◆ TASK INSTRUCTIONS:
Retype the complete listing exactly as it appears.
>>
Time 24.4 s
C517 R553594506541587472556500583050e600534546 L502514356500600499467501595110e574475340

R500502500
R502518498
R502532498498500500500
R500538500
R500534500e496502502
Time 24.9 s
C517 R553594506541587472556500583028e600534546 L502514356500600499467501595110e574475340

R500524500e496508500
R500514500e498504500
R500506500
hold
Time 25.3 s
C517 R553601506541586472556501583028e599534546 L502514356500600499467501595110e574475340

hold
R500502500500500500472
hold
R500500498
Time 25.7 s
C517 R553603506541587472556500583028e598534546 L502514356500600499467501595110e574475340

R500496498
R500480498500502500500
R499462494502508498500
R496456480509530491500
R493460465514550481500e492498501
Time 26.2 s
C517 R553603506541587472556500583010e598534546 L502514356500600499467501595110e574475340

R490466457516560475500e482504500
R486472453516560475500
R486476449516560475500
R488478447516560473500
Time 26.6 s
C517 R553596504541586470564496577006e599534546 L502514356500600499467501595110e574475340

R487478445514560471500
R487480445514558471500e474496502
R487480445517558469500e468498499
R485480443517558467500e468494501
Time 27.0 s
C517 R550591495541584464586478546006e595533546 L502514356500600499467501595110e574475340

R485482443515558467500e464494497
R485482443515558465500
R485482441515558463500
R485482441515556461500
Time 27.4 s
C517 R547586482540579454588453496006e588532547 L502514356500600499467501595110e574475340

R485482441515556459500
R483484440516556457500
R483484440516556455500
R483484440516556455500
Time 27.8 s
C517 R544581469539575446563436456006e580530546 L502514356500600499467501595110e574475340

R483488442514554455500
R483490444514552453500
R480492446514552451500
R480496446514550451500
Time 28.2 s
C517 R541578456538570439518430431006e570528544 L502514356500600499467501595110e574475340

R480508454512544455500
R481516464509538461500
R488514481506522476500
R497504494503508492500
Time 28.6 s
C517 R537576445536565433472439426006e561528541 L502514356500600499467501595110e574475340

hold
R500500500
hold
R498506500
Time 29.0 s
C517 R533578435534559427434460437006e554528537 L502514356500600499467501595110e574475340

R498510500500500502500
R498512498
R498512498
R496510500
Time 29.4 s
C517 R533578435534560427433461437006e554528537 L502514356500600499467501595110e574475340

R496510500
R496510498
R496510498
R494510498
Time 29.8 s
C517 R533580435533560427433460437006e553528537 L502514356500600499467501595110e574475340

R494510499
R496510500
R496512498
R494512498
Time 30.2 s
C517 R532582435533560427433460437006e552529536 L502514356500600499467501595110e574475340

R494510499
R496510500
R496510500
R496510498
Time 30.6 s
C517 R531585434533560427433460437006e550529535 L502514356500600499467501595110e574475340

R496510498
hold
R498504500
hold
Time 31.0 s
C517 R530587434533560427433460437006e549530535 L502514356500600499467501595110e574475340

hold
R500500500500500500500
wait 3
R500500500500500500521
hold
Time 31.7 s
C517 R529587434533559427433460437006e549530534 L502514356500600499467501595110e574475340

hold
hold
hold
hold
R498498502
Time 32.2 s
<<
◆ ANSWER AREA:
Time 24.4 s
C517 R553594506541587472556500583050e600534546 L502514356500600499467501595110e574475340

R500502500
R502518498
R502532498498500500500
R500538500
R500534500e496502502
Time 24.9 s
C517 R553594506541587472556500583028e600534546 L502514356500600499467501595110e574475340

R500524500e496508500
R500514500e498504500
R500506500
hold
Time 25.3 s
C517 R553601506541586472556501583028e599534546 L502514356500600499467501595110e574475340

hold
R500502500500500500472
hold
R500500498
Time 25.7 s
C517 R553603506541587472556500583028e598534546 L502514356500600499467501595110e574475340

R500496498
R500480498500502500500
R499462494502508498500
R496456480509530491500
R493460465514550481500e492498501
Time 26.2 s
C517 R553603506541587472556500583010e598534546 L502514356500600499467501595110e574475340

R490466457516560475500e482504500
R486472453516560475500
R486476449516560475500
R488478447516560473500
Time 26.6 s
C517 R553596504541586470564496577006e599534546 L502514356500600499467501595110e574475340

R487478445514560471500
R487480445514558471500e474496502
R487480445517558469500e468498499
R485480443517558467500e468494501
Time 27.0 s
C517 R550591495541584464586478546006e595533546 L502514356500600499467501595110e574475340

R485482443515558467500e464494497
R485482443515558465500
R485482441515558463500
R485482441515556461500
Time 27.4 s
C517 R547586482540579454588453496006e588532547 L502514356500600499467501595110e574475340

R485482441515556459500
R483484440516556457500
R483484440516556455500
R483484440516556455500
Time 27.8 s
C517 R544581469539575446563436456006e580530546 L502514356500600499467501595110e574475340

R483488442514554455500
R483490444514552453500
R480492446514552451500
R480496446514550451500
Time 28.2 s
C517 R541578456538570439518430431006e570528544 L502514356500600499467501595110e574475340

R480508454512544455500
R481516464509538461500
R488514481506522476500
R497504494503508492500
Time 28.6 s
C517 R537576445536565433472439426006e561528541 L502514356500600499467501595110e574475340

hold
R500500500
hold
R498506500
Time 29.0 s
C517 R533578435534559427434460437006e554528537 L502514356500600499467501595110e574475340

R498510500500500502500
R498512498
R498512498
R496510500
Time 29.4 s
C517 R533578435534560427433461437006e554528537 L502514356500600499467501595110e574475340

R496510500
R496510498
R496510498
R494510498
Time 29.8 s
C517 R533580435533560427433460437006e553528537 L502514356500600499467501595110e574475340

R494510499
R496510500
R496512498
R494512498
Time 30.2 s
C517 R532582435533560427433460437006e552529536 L502514356500600499467501595110e574475340

R494510499
R496510500
R496510500
R496510498
Time 30.6 s
C517 R531585434533560427433460437006e550529535 L502514356500600499467501595110e574475340

R496510498
hold
R498504500
hold
Time 31.0 s
C517 R530587434533560427433460437006e549530535 L502514356500600499467501595110e574475340

hold
R500500500500500500500
wait 3
R500500500500500500521
hold
Time 31.7 s
C517 R529587434533559427433460437006e549530534 L502514356500600499467501595110e574475340

hold
hold
hold
hold
R498498502
Time 32.2 s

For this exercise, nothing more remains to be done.